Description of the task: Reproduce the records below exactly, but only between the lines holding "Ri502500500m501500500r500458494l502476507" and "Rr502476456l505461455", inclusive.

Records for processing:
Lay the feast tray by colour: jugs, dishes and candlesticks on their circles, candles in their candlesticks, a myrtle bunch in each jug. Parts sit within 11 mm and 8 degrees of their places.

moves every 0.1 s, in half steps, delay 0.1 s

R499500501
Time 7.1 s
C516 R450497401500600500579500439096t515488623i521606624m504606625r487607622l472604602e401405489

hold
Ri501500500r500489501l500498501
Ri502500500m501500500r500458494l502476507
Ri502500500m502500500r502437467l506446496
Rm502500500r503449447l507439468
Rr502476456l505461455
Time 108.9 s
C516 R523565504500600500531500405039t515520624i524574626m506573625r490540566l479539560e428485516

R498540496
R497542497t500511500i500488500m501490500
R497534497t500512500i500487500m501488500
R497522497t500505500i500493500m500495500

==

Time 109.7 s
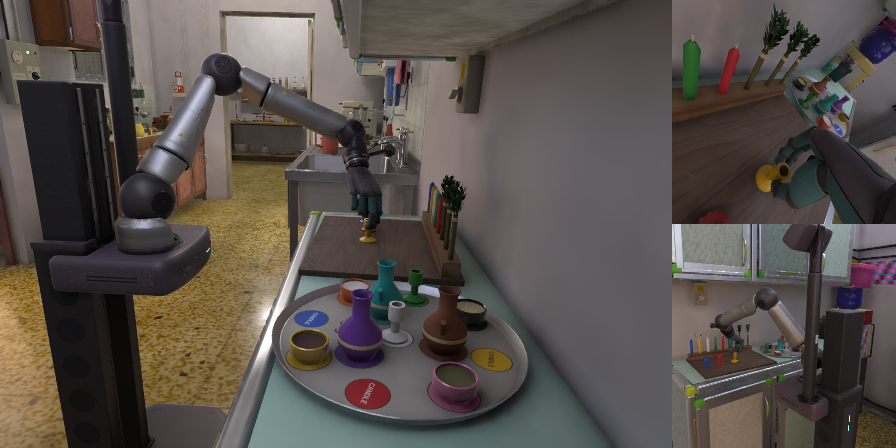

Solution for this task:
Ri502500500m501500500r500458494l502476507
Ri502500500m502500500r502437467l506446496
Rm502500500r503449447l507439468
Rr502476456l505461455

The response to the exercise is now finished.